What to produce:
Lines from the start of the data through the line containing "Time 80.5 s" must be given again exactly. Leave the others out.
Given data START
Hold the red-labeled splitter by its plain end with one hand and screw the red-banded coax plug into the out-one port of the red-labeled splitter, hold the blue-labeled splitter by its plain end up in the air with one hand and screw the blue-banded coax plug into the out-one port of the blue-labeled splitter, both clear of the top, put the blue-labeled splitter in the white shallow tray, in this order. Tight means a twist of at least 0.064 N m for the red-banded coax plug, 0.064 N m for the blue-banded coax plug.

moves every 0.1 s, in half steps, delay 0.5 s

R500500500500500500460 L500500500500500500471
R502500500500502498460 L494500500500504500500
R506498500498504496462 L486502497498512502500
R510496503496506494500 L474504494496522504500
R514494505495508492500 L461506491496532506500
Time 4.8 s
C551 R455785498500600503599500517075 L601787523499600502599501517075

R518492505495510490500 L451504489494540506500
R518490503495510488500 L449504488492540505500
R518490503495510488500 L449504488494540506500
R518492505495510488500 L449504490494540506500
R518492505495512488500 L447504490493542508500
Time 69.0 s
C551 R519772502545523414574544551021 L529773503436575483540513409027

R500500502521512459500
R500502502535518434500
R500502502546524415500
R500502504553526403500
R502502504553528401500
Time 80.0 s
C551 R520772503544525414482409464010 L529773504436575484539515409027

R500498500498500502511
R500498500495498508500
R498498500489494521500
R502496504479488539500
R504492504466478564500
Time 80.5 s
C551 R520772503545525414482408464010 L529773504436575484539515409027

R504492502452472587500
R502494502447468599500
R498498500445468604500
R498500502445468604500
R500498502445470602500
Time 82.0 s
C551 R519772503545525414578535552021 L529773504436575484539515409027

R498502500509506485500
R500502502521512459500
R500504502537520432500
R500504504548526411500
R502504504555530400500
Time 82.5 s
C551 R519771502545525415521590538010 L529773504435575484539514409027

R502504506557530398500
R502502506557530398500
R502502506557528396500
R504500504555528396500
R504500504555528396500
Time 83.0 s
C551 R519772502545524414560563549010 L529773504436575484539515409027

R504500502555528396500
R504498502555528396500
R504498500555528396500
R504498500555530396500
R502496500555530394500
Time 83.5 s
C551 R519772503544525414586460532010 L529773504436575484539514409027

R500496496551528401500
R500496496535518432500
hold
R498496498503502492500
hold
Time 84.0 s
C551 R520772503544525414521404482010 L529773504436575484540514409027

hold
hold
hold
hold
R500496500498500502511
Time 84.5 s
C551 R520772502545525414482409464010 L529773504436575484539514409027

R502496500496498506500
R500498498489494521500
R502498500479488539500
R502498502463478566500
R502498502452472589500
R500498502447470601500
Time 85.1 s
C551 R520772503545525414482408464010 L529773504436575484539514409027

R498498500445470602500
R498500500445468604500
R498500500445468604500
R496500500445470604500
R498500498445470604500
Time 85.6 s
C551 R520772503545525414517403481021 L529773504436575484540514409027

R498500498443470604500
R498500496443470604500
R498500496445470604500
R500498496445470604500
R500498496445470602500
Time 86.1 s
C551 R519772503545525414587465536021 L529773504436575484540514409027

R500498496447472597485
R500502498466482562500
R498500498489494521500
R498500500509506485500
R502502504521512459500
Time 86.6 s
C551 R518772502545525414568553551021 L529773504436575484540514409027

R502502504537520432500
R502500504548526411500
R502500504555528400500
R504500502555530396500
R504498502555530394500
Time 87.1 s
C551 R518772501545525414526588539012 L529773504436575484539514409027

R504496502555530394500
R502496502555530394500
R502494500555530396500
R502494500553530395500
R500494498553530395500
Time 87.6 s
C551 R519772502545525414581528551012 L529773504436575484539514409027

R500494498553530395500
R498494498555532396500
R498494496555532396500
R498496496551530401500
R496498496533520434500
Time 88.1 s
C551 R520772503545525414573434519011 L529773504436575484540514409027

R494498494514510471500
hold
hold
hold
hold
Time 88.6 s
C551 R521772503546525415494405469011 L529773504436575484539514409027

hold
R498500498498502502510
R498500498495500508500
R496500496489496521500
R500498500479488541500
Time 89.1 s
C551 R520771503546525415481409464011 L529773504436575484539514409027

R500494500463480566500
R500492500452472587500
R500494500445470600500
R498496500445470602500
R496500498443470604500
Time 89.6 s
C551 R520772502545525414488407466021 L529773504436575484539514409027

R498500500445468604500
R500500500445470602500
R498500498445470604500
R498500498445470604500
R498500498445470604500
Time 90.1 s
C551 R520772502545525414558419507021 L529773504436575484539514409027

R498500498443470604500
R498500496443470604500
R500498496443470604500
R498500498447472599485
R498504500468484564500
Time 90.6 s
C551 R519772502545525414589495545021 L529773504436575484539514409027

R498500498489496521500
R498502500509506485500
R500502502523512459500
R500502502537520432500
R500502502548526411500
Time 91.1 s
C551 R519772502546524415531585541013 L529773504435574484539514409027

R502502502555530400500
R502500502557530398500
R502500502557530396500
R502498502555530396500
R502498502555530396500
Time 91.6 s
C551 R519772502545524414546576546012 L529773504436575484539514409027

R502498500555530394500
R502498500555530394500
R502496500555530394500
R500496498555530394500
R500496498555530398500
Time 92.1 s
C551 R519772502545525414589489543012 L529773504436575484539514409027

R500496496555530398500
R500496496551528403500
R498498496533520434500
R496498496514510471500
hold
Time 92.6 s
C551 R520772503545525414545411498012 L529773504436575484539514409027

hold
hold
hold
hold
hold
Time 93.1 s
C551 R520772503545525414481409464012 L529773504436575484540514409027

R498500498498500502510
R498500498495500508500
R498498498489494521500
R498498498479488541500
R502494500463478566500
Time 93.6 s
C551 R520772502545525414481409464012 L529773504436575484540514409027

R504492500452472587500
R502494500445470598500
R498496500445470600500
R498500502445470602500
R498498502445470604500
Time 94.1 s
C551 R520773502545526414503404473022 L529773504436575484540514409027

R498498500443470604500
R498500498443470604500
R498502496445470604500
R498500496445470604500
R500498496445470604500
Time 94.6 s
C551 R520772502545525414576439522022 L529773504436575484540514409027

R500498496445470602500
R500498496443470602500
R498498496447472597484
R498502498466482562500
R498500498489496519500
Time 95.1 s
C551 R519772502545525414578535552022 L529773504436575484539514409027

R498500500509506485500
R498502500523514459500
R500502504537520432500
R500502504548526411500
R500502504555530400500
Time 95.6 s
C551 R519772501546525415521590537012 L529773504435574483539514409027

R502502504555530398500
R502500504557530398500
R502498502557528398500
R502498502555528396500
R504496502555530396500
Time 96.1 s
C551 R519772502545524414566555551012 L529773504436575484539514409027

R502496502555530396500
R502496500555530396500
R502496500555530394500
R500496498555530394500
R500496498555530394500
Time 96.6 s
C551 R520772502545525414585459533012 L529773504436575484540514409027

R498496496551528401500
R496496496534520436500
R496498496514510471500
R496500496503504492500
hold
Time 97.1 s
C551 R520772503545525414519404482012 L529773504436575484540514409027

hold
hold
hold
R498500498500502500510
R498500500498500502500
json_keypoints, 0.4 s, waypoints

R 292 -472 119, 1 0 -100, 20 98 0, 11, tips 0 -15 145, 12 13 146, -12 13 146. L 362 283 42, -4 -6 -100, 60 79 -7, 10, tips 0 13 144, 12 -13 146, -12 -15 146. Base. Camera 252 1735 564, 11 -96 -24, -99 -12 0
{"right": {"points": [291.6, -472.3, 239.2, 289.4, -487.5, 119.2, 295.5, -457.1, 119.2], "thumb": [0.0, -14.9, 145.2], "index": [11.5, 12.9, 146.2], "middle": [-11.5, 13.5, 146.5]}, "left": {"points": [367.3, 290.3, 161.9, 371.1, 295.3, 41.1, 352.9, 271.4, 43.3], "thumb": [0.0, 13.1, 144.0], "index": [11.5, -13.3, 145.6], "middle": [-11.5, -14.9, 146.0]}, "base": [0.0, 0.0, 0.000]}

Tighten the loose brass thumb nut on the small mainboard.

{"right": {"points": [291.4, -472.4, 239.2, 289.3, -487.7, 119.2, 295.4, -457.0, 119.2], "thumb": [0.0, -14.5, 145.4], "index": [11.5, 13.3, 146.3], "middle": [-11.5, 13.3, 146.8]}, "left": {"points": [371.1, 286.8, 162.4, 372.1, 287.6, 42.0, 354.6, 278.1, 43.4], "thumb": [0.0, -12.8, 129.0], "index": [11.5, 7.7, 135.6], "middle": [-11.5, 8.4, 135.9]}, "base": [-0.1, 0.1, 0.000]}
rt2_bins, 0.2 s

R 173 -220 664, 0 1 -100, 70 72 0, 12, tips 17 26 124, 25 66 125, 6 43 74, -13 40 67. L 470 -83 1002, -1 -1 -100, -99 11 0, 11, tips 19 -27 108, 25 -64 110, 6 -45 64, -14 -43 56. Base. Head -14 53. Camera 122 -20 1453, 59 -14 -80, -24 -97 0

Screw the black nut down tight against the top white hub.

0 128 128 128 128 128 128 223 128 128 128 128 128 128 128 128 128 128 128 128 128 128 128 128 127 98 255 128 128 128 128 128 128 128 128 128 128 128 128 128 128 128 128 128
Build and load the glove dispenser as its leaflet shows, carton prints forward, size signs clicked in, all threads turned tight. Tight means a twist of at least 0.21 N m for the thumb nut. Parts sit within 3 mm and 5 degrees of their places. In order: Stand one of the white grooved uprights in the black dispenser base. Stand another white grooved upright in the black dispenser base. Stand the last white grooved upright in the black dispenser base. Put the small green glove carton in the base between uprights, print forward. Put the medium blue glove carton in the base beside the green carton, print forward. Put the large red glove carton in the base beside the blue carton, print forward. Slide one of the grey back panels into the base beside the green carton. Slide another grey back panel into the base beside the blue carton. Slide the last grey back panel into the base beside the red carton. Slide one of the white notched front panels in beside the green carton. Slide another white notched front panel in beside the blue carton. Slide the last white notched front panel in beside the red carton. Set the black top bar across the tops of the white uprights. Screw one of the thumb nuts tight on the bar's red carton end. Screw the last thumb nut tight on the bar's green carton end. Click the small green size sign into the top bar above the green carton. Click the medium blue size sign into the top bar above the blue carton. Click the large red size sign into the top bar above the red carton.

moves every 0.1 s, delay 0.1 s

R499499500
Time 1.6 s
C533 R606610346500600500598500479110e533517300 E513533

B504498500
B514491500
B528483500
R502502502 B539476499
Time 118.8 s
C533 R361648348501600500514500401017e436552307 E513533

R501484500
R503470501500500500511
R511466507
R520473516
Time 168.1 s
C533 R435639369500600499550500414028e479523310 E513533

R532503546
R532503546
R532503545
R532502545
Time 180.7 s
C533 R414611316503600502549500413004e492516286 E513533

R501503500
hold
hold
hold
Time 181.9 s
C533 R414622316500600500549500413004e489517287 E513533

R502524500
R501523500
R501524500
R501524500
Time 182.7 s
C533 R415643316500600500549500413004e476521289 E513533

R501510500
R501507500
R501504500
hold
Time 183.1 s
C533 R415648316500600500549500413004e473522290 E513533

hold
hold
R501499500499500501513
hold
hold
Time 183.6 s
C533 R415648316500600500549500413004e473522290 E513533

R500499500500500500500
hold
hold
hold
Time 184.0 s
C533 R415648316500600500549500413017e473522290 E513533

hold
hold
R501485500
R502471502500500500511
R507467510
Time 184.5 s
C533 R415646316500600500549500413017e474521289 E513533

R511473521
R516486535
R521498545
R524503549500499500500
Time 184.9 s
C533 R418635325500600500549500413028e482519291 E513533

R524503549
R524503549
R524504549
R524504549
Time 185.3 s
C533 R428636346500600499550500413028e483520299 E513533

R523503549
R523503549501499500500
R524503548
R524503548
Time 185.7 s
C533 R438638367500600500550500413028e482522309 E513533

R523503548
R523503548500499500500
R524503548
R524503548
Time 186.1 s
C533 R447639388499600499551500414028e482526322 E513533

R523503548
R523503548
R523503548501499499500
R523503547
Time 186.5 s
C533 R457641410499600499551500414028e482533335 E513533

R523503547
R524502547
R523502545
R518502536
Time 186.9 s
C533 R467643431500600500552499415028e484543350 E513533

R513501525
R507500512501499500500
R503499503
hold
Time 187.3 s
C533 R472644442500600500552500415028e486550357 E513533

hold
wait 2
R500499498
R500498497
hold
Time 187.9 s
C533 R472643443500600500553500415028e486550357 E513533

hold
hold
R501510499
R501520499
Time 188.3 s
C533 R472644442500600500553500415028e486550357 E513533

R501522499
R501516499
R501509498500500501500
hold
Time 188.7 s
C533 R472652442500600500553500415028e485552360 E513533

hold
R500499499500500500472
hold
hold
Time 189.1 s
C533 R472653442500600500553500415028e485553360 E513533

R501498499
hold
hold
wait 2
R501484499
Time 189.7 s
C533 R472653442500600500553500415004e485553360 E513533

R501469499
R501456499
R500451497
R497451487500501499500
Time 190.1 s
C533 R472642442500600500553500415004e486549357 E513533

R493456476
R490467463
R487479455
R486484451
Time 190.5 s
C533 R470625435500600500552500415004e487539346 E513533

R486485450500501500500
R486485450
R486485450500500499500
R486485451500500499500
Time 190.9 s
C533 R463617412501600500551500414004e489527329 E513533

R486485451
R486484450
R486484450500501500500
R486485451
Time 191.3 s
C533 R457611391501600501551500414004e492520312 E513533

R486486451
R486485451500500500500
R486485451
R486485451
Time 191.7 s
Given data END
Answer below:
Hold the red-labeled splitter by its plain end with one hand and screw the red-banded coax plug into the out-one port of the red-labeled splitter, hold the blue-labeled splitter by its plain end up in the air with one hand and screw the blue-banded coax plug into the out-one port of the blue-labeled splitter, both clear of the top, put the blue-labeled splitter in the white shallow tray, in this order. Tight means a twist of at least 0.064 N m for the red-banded coax plug, 0.064 N m for the blue-banded coax plug.

moves every 0.1 s, in half steps, delay 0.5 s

R500500500500500500460 L500500500500500500471
R502500500500502498460 L494500500500504500500
R506498500498504496462 L486502497498512502500
R510496503496506494500 L474504494496522504500
R514494505495508492500 L461506491496532506500
Time 4.8 s
C551 R455785498500600503599500517075 L601787523499600502599501517075

R518492505495510490500 L451504489494540506500
R518490503495510488500 L449504488492540505500
R518490503495510488500 L449504488494540506500
R518492505495510488500 L449504490494540506500
R518492505495512488500 L447504490493542508500
Time 69.0 s
C551 R519772502545523414574544551021 L529773503436575483540513409027

R500500502521512459500
R500502502535518434500
R500502502546524415500
R500502504553526403500
R502502504553528401500
Time 80.0 s
C551 R520772503544525414482409464010 L529773504436575484539515409027

R500498500498500502511
R500498500495498508500
R498498500489494521500
R502496504479488539500
R504492504466478564500
Time 80.5 s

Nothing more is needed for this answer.